Two weeks ago, in Miami, two friends and I were cruising down an empty street, listening to a $2 CD with a UFO on it, when my friend yelled, "What the f---! Did you see that?!" At a bus stop, a man was dragging a woman by her hair while a handful of people just stood there, watching. We had to stop it. We did a U-turn. We pulled out our phones, ready to call the cops. We put on our menacing faces. As we slowly cruised by a second time, the hair-dragger, the woman, and the camera crew stared at us. Oh. "It's a film shoot… turn the techno back on." This is the perfect experience of stopping a crime. We got the satisfaction of doing the right thing, by passing some sort of character test when confronted with what we thought was a stranger was in need, but because the crime was not technically real, without the chance of screwing it up by accidentally hurting an innocent person, accidentally helping the bad guy, or getting ourselves killed.

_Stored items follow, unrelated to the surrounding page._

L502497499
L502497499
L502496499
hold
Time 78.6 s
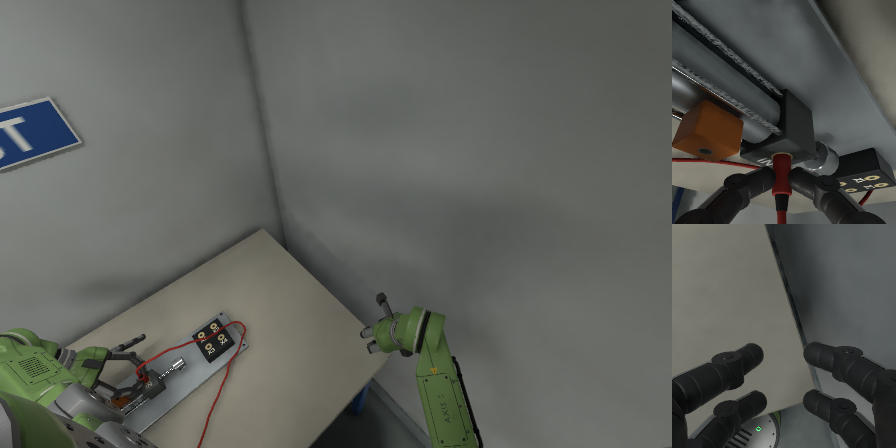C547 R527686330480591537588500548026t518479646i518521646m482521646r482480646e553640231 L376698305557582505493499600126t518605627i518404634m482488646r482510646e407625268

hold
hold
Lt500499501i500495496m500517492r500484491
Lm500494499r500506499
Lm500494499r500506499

Just like our Miami trio, several political people revealed in Wednesday's gun control hearing that they, too, have been the heroes in imaginary crimes. Fighting hypothetical crimes with guns has an obvious appeal, because when real people use real weapons, they screw up. A lot. In the 1990s, an Emory researcher found that a gun kept in the home was 43 times more likely to injure a member of the household than an intruder. Baltimore County police chief James Johnson testified, "Statistics show that when females are killed, it's more likely, over 50 percent of the time, to be by a spouse or household member. A gun in a home where there is a history of domestic violence, statistics show that there is a 500 percent increase of chance that that person will be victimized by gun violence." Mark Kelly, husband of former Rep. Gabrielle Giffords, testified about a good samaritan who almost shot an innocent person when trying top stop the Tuscon shooting in which Giffords was shot in the head. In July, a New York police officer shot and killed his son at a motel after thinking he was an intruder. In September, a Connecticut teacher shot and killed a masked teen outside a neighbor's home, and discovered it was his son. In October, a retired Chicago cop shot and killed his own son after mistakenly thinking he was a robber.